Jerod Santo: Yeah. That's spectacular, and I think they follow your lead. "Here's a guy who is willing to sit down and triage issues on his vacation, and look at PRs..." You very much show that you're dedicated to this project, even many years after you began it... And kudos to you on the community that you've built, because as you had that insight of like "Well, you have to lead with regards to the way you want people to act", and you had to be upfront with that... Because culture really does come from the core, and the first person that starts the project is the core. So you've built this cool community culture around Restic. Any other lessons learned that you've had over the years? Because you've been doing this for seven years, eight years now maybe, working on it?
Alexander Neumann: Yeah, something like that. The first released version was in April... I started working on it, I think, in April 2014, or something like that, so it's quite a while back...
Jerod Santo: Yeah.
Alexander Neumann: And the first recommendation that I have for other projects is install a Discourse forum. The software is really amazing, and it's valuable to distinguish between bug reports and feature requests, and other things, like users asking "Okay, I have this setting and I'd like to do backups this way. Is there a better way to do it?" or something like that... So that you have a separate place for other discussions.
The second thing is that sometimes people sound harsh on the internet, but it's not meant to be harsh... And sometimes it really helps to clearly point people out, like "Okay, you come across as very aggressive, or very demanding... Sarcasm doesn't help here. Can you please say it in another way?" Just write it in a GitHub issue, and most of the time they'll respond like "Oh, you're right. I'm really sorry. I wasn't in a bad mood, or something like that... So this is what happened."

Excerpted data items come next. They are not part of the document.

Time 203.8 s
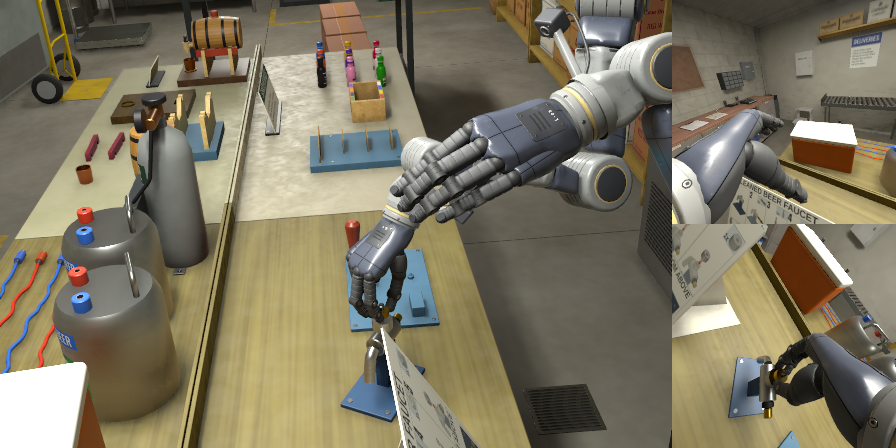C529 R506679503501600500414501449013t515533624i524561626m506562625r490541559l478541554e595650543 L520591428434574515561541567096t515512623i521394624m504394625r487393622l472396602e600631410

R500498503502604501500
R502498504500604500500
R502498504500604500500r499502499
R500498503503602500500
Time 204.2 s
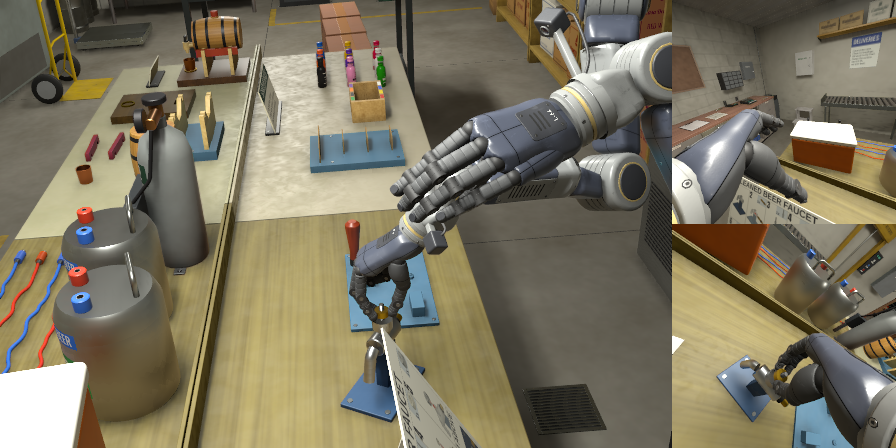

[47:51] Another trick that I've just copied from another open source project is that whenever you report a bug or a feature request for Restic on GitHub, you get a questionnaire of things that you'd like to do, like report the version number, which operating system are you on, what are you using for storing the repository... And at the end of the issue template, there is the question that "Did Restic help you today? Did it make you happy in any way?" And at the end of a bug report, whenever I read through a bug report, I can see "Okay, this failed. The user got a strange error message that I didn't manage to format in a nice way. The program spit a backtrace at the user and they are confused and they didn't know what to do... Maybe it was important", or something like that...

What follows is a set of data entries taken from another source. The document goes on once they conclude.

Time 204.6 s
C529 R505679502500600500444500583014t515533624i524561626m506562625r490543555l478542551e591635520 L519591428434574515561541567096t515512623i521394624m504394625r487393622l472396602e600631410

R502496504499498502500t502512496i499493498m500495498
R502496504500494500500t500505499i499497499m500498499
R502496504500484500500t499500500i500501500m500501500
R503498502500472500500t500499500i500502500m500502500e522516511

And at the end of the issue template, you read "Okay, Restic is an amazing program. It saved my ass several times already. Just keep continuing what you do", and oftentimes we have a really dry and maybe even bad/negative-sounding bug report, and at the end of it there is a really positive ending, because the user is really happy and would just like to improve the program and get a bit of help on how they can, for example, restore files... And this trick is really amazing, because it gives you a personal connection to the bug reporter, and it really makes it much easier to gauge is the user just pissed at the program - because it didn't work, or is it just like "Okay, you can fix this sometime. It's not important anyway."
This is a really nice trick, and if you look at the issue template in Restic's repository, I even included a link to the other repository that I got this trick from.
Jerod Santo: Yeah, that's spectacular. I think it's always an advice that I've given and I try to practice when I open up a bug report or I ask a question "Why is this not working the way I expect it to work?", that I try to provide some level of praise or positivity about the thing... Either at the beginning or at the end; or if you can sandwich it - great. Sometimes you're not feeling all that positive about it, so you have to work harder...
And I've seen it happen, so I see other people do that as well... But I think if you're prompting somebody, you're kind of actually giving them that explicit opportunity where maybe they weren't even thinking about it. A lot of times when it's time to report a bug --and it depends on the project; maybe with Restic it's not this way, but if it's a library you're using, or a framework... Sometimes you're hours into it, and you've thrown up your hands, and you can't figure it out... And maybe it is your own problem for a while, but then you realize "Oh, it WAS the library" or "It WAS Restic's fault." And it's just at that spot to take a breath and look at the bigger picture. But maybe you've been down that road because you've been using Restic for all these years, backing everything up perfectly, and then you've found this little issue... And that prompts somebody to say "Oh no, I love Restic. This is one of my favorite things ever. I'm just really mad at this particular moment..." [laughs] So I think giving people that explicit prompt to have that opportunity is a great idea.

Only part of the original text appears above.